(2)主権免除

 こうした大きな法的枠組みとしての日米地位協定の運用を見るに当たって、そもそも在日米軍に対して、日本の法令が適用され得るのかという問題がある。

 国際法上、国家がその行為や財産について外国の裁判権に服することがないことを「主権免除」(もしくは国家免除)という。

 例えば、外交関係並びに外交上の特権及び免除に関しては、主として慣習国際法を法典化する形で「外交関係に関するウィーン条約」が作成されている。

 外交官は、その任務達成を確保するという機能的な観点から、受入国の領域内における身体の不可侵等の特権や受入国における刑事裁判権からの全面的な免除、一定の範囲の民事裁判権および行政裁判権からの免除を享受している。

 一方、国家機関の一つである軍隊に対する主権免除については、慣習国際法を法典化した一般的な条約は存在しておらず、国際法上、どのような場合にそうした主権免除が認められるのかが問われることになる。

(3)外国軍隊の主権免除に関する日米政府の考え方

 外国軍隊の主権免除に関する日米政府の考え方は次の通りである。

●日本政府の考え方は、一般に、受入国の同意を得て当該受入国内にある外国軍隊およびその構成員等は受入国の法令を尊重する義務を負うが、その滞在目的の範囲内で行う公務については、受入国の法令の執行や裁判権等などから免除されるとしている。

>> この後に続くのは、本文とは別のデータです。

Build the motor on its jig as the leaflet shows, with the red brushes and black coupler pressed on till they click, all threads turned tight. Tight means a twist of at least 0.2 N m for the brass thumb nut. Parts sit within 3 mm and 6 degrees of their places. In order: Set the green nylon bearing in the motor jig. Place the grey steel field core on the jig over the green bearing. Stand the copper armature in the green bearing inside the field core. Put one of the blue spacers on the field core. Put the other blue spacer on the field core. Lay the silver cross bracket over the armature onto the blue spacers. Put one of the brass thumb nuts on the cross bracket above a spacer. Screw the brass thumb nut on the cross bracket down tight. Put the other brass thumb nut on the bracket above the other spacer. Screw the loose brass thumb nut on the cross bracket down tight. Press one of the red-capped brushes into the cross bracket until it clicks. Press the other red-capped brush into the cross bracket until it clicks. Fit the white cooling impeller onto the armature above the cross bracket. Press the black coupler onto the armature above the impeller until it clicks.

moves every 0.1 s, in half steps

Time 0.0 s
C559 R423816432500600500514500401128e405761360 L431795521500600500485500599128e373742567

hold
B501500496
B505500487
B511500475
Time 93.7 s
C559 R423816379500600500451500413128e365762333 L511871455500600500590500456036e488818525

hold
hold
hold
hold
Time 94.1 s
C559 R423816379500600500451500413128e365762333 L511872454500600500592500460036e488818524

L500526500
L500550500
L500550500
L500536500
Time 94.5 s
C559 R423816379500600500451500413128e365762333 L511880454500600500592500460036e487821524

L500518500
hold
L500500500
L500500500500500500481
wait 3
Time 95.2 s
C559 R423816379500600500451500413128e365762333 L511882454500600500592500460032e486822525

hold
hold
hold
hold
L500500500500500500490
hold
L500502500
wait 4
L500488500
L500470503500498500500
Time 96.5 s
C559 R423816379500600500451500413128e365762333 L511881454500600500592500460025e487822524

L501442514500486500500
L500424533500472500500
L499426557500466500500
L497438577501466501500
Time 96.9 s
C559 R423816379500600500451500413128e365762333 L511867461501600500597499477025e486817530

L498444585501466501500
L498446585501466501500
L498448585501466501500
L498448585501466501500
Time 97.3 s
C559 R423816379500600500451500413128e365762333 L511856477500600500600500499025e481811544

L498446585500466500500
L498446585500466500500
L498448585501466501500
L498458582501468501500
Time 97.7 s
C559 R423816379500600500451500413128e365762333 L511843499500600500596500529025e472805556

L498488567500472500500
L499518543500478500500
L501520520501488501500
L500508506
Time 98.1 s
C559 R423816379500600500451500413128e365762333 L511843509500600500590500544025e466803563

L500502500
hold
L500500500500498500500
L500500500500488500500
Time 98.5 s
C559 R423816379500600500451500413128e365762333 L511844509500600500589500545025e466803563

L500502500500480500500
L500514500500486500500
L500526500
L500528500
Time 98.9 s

●米国政府の考え方は、当該国に所在するすべての者は当該国の法令の適用対象となることは、一般的に受け入れられている国際法の規則 (a generally accepted rule of international law)であるとした上で、地位協定によって、受入国は派遣国の利益のために、本来有する一定の管轄権およびその他の権利を放棄することに合意することから、地位協定はそうした国際法の規則に対する合意された例外を設けているとしている。

(4)筆者コメント

 日本政府は、日本に駐留する外国軍隊に対して、公務については受入国の法令の執行や裁判権等などから免除されるが、非公務については日本の法令が適用されるとしている。

 ところが、既述したようにカンボジアやジブチに派遣された自衛隊は、公務・非公務にかかわらず、受入国の法令の執行や裁判権等などから免除されている。

 すなわち、日本は国内と国外でダブルスタンダードを採っていることになる。

 既述したが、日本も外国軍隊を受け入れる受入国の立場から地位協定を見るのでなく、派遣国の立場からもどうあるべきかを考えるべきであろう。